Recommended Reading:
- GPU Environment Setup Guide: How to Use GPU in Bare Metal, Docker, K8s and Other Environments
- GPU Environment Setup Guide: Using GPU Operator to Accelerate Kubernetes GPU Environment Setup
- Kubernetes Tutorial (21) - Custom Resource Support: K8s Device Plugin from Principle to Implementation
- Kubernetes Tutorial (22) - How GPU is Used When Creating Pod in K8S: device plugin&nvidia-container-toolkit Source Code Analysis
We’ll assume readers are familiar with these topics, especially the last two articles
2. Program Entry
HAMi first supports NVIDIA GPU by implementing a separate device plugin for nvidia.
- The startup file is in cmd/device-plugin/nvidia
- Core implementation is in pkg/device-plugin/nvidiadevice
Assuming everyone is familiar with k8s device plugin mechanism, we’ll only analyze core code logic here to keep the article concise.
For a device plugin, we generally focus on 3 areas:
- Register: Registers the plugin with Kubelet, where ResourceName is an important parameter
- ListAndWatch: How the device plugin detects GPU and reports it
- Allocate: How the device plugin allocates GPU to Pods
The startup command is in /cmd/device-plugin/nvidia, using github.com/urfave/cli/v2 to build a command-line tool.
[Code block showing main() function and addFlags() function]
We only need to focus on a few parameters being received:
&cli.UintFlag{
Name: "device-split-count",
Value: 2,
Usage: "the number for NVIDIA device split",
EnvVars: []string{"DEVICE_SPLIT_COUNT"},
},
&cli.Float64Flag{
Name: "device-memory-scaling",
Value: 1.0,
Usage: "the ratio for NVIDIA device memory scaling",
EnvVars: []string{"DEVICE_MEMORY_SCALING"},
},
&cli.Float64Flag{
Name: "device-cores-scaling",
Value: 1.0,
Usage: "the ratio for NVIDIA device cores scaling",
EnvVars: []string{"DEVICE_CORES_SCALING"},
},
&cli.BoolFlag{
Name: "disable-core-limit",
Value: false,
Usage: "If set, the core utilization limit will be ignored",
EnvVars: []string{"DISABLE_CORE_LIMIT"},
},
&cli.StringFlag{
Name: "resource-name",
Value: "nvidia.com/gpu",
Usage: "the name of field for number GPU visible in container",
},
- device-split-count: Indicates the number of GPU partitions.
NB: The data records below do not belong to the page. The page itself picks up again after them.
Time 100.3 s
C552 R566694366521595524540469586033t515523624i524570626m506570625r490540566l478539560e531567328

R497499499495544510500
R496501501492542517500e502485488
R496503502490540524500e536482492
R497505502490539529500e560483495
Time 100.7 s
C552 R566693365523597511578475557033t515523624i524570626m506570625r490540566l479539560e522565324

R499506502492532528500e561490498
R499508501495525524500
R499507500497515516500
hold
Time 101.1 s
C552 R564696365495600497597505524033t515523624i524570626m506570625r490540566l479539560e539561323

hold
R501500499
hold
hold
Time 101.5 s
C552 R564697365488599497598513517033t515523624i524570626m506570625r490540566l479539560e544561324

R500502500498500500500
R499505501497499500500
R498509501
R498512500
Each GPU cannot be allocated more tasks than this configured number. If configured as N, each GPU can have a maximum of N tasks simultaneously.
- device-memory-scaling: Indicates the oversubscription ratio of GPU memory, default 1.0. Values greater than 1.0 indicate enabling virtual memory (experimental feature), not recommended to modify.
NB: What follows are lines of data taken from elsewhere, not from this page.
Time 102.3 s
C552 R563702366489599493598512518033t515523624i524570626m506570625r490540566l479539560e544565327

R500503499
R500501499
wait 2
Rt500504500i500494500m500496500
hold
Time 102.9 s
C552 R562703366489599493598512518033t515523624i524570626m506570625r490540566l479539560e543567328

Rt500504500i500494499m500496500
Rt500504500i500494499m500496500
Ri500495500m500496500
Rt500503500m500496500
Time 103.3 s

- device-cores-scaling: Indicates the oversubscription ratio of GPU cores, default 1.0.
- disable-core-limit: Whether to disable GPU Core Limit, default false, not recommended to modify.
- resource-name: Resource name, recommended to change it, not recommended to use the default
nvidia.com/gpuas it conflicts with nvidia native one.
3. Register
Register
The Register method implementation is as follows:
[Code block showing Register() implementation]
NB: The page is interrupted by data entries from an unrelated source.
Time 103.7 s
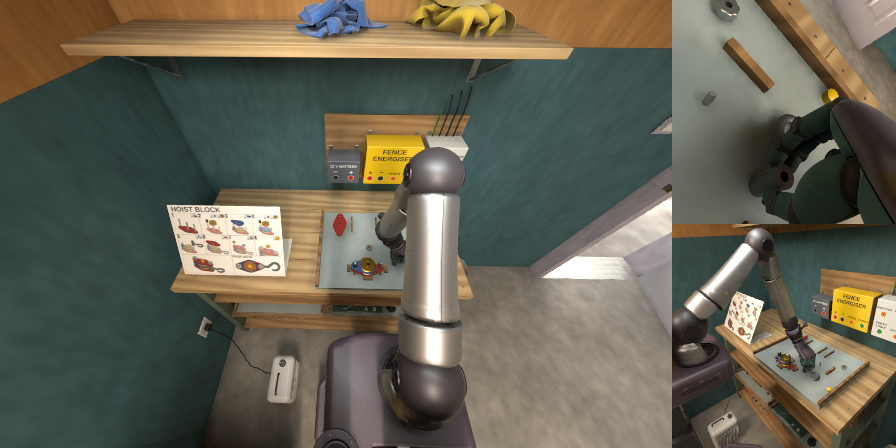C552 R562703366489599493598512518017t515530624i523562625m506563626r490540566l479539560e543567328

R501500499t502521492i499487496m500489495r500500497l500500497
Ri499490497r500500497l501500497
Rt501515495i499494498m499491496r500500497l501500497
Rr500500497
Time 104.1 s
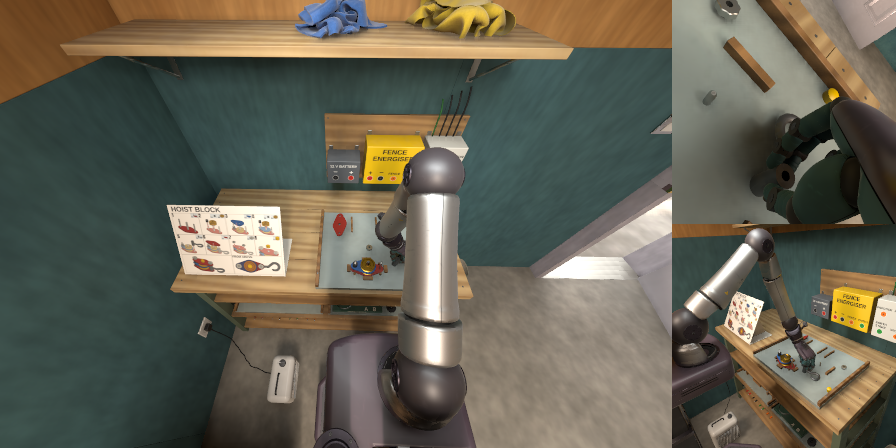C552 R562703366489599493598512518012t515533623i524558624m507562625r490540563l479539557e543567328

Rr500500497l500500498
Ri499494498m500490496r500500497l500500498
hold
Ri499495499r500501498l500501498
Core information when registering device plugin:
- ResourceName: Resource name, this device plugin will be used when it matches the vGPU resource name requested when creating Pod.
- Version: Device plugin version, here it’s v1beta1
- Endpoint: Device plugin access address, Kubelet will interact with device plugin through this sock.
If we use all default values, ResourceName would be nvidia.com/vgpu, Endpoint would be /var/lib/kubelet/device-plugins/nvidia-vgpu.sock.
- When Pod Resource requests to use nvidia.com/vgpu resource, this device plugin will handle it for resource allocation, and Kubelet will call device plugin API through /var/lib/kubelet/device-plugins/nvidia-vgpu.sock.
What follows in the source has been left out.